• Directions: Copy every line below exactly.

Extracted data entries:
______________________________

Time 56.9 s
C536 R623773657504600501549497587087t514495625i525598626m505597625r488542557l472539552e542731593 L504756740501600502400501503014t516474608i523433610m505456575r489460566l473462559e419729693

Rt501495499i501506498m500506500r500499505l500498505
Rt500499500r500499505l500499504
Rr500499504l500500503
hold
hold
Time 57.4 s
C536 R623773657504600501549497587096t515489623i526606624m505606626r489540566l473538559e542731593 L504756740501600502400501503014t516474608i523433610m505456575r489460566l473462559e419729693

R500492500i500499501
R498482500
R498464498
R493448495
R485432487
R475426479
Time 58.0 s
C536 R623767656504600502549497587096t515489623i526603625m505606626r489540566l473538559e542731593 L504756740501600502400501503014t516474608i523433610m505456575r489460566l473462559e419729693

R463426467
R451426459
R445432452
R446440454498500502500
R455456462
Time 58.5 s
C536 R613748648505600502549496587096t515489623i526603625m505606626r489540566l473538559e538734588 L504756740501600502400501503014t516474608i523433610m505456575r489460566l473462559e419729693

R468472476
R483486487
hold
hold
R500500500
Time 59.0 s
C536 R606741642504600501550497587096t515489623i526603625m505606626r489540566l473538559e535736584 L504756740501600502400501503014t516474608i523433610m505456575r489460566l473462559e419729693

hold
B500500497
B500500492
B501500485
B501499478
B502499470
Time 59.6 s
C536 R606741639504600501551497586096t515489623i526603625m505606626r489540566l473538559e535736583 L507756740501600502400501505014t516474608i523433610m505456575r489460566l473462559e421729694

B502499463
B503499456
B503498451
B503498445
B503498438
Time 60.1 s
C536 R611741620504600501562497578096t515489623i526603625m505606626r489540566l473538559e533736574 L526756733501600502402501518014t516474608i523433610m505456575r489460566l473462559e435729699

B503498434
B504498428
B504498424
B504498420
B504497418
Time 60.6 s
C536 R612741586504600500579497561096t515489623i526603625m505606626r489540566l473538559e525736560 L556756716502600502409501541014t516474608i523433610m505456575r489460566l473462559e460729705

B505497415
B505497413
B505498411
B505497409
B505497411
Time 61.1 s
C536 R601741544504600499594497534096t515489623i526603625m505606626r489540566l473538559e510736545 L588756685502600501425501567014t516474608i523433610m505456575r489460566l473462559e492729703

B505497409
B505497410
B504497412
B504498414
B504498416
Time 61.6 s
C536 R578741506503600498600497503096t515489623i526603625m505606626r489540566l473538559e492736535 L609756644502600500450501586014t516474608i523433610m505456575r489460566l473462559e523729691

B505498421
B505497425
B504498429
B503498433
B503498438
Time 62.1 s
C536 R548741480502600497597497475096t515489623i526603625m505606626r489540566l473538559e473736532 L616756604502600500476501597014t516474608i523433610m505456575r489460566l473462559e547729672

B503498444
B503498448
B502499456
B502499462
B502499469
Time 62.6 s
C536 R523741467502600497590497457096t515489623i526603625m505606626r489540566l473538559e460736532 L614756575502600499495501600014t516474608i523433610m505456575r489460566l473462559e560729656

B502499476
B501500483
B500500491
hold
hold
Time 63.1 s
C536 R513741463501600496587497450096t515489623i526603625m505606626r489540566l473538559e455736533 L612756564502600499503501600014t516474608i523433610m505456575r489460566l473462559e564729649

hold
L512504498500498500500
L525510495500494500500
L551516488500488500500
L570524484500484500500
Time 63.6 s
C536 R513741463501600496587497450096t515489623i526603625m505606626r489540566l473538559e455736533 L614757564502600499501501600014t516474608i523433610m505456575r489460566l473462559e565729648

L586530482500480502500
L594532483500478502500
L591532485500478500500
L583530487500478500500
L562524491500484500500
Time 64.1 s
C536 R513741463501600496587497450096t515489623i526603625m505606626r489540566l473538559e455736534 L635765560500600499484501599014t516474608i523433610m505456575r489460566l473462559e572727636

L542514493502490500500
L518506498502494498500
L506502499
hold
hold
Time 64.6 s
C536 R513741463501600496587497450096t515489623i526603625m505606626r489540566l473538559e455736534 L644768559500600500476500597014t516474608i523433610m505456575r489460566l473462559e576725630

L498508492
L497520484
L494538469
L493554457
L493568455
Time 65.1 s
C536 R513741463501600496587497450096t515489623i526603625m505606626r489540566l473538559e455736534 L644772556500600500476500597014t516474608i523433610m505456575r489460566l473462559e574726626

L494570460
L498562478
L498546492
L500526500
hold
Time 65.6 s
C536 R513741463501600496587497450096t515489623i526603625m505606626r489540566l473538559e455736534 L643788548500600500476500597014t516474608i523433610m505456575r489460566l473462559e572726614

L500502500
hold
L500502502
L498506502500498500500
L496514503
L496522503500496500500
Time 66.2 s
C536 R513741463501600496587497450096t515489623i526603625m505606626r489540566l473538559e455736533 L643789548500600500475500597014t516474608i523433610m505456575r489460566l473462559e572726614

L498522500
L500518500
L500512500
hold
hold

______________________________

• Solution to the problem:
Time 56.9 s
C536 R623773657504600501549497587087t514495625i525598626m505597625r488542557l472539552e542731593 L504756740501600502400501503014t516474608i523433610m505456575r489460566l473462559e419729693

Rt501495499i501506498m500506500r500499505l500498505
Rt500499500r500499505l500499504
Rr500499504l500500503
hold
hold
Time 57.4 s
C536 R623773657504600501549497587096t515489623i526606624m505606626r489540566l473538559e542731593 L504756740501600502400501503014t516474608i523433610m505456575r489460566l473462559e419729693

R500492500i500499501
R498482500
R498464498
R493448495
R485432487
R475426479
Time 58.0 s
C536 R623767656504600502549497587096t515489623i526603625m505606626r489540566l473538559e542731593 L504756740501600502400501503014t516474608i523433610m505456575r489460566l473462559e419729693

R463426467
R451426459
R445432452
R446440454498500502500
R455456462
Time 58.5 s
C536 R613748648505600502549496587096t515489623i526603625m505606626r489540566l473538559e538734588 L504756740501600502400501503014t516474608i523433610m505456575r489460566l473462559e419729693

R468472476
R483486487
hold
hold
R500500500
Time 59.0 s
C536 R606741642504600501550497587096t515489623i526603625m505606626r489540566l473538559e535736584 L504756740501600502400501503014t516474608i523433610m505456575r489460566l473462559e419729693

hold
B500500497
B500500492
B501500485
B501499478
B502499470
Time 59.6 s
C536 R606741639504600501551497586096t515489623i526603625m505606626r489540566l473538559e535736583 L507756740501600502400501505014t516474608i523433610m505456575r489460566l473462559e421729694

B502499463
B503499456
B503498451
B503498445
B503498438
Time 60.1 s
C536 R611741620504600501562497578096t515489623i526603625m505606626r489540566l473538559e533736574 L526756733501600502402501518014t516474608i523433610m505456575r489460566l473462559e435729699

B503498434
B504498428
B504498424
B504498420
B504497418
Time 60.6 s
C536 R612741586504600500579497561096t515489623i526603625m505606626r489540566l473538559e525736560 L556756716502600502409501541014t516474608i523433610m505456575r489460566l473462559e460729705

B505497415
B505497413
B505498411
B505497409
B505497411
Time 61.1 s
C536 R601741544504600499594497534096t515489623i526603625m505606626r489540566l473538559e510736545 L588756685502600501425501567014t516474608i523433610m505456575r489460566l473462559e492729703

B505497409
B505497410
B504497412
B504498414
B504498416
Time 61.6 s
C536 R578741506503600498600497503096t515489623i526603625m505606626r489540566l473538559e492736535 L609756644502600500450501586014t516474608i523433610m505456575r489460566l473462559e523729691

B505498421
B505497425
B504498429
B503498433
B503498438
Time 62.1 s
C536 R548741480502600497597497475096t515489623i526603625m505606626r489540566l473538559e473736532 L616756604502600500476501597014t516474608i523433610m505456575r489460566l473462559e547729672

B503498444
B503498448
B502499456
B502499462
B502499469
Time 62.6 s
C536 R523741467502600497590497457096t515489623i526603625m505606626r489540566l473538559e460736532 L614756575502600499495501600014t516474608i523433610m505456575r489460566l473462559e560729656

B502499476
B501500483
B500500491
hold
hold
Time 63.1 s
C536 R513741463501600496587497450096t515489623i526603625m505606626r489540566l473538559e455736533 L612756564502600499503501600014t516474608i523433610m505456575r489460566l473462559e564729649

hold
L512504498500498500500
L525510495500494500500
L551516488500488500500
L570524484500484500500
Time 63.6 s
C536 R513741463501600496587497450096t515489623i526603625m505606626r489540566l473538559e455736533 L614757564502600499501501600014t516474608i523433610m505456575r489460566l473462559e565729648

L586530482500480502500
L594532483500478502500
L591532485500478500500
L583530487500478500500
L562524491500484500500
Time 64.1 s
C536 R513741463501600496587497450096t515489623i526603625m505606626r489540566l473538559e455736534 L635765560500600499484501599014t516474608i523433610m505456575r489460566l473462559e572727636

L542514493502490500500
L518506498502494498500
L506502499
hold
hold
Time 64.6 s
C536 R513741463501600496587497450096t515489623i526603625m505606626r489540566l473538559e455736534 L644768559500600500476500597014t516474608i523433610m505456575r489460566l473462559e576725630

L498508492
L497520484
L494538469
L493554457
L493568455
Time 65.1 s
C536 R513741463501600496587497450096t515489623i526603625m505606626r489540566l473538559e455736534 L644772556500600500476500597014t516474608i523433610m505456575r489460566l473462559e574726626

L494570460
L498562478
L498546492
L500526500
hold
Time 65.6 s
C536 R513741463501600496587497450096t515489623i526603625m505606626r489540566l473538559e455736534 L643788548500600500476500597014t516474608i523433610m505456575r489460566l473462559e572726614

L500502500
hold
L500502502
L498506502500498500500
L496514503
L496522503500496500500
Time 66.2 s
C536 R513741463501600496587497450096t515489623i526603625m505606626r489540566l473538559e455736533 L643789548500600500475500597014t516474608i523433610m505456575r489460566l473462559e572726614

L498522500
L500518500
L500512500
hold
hold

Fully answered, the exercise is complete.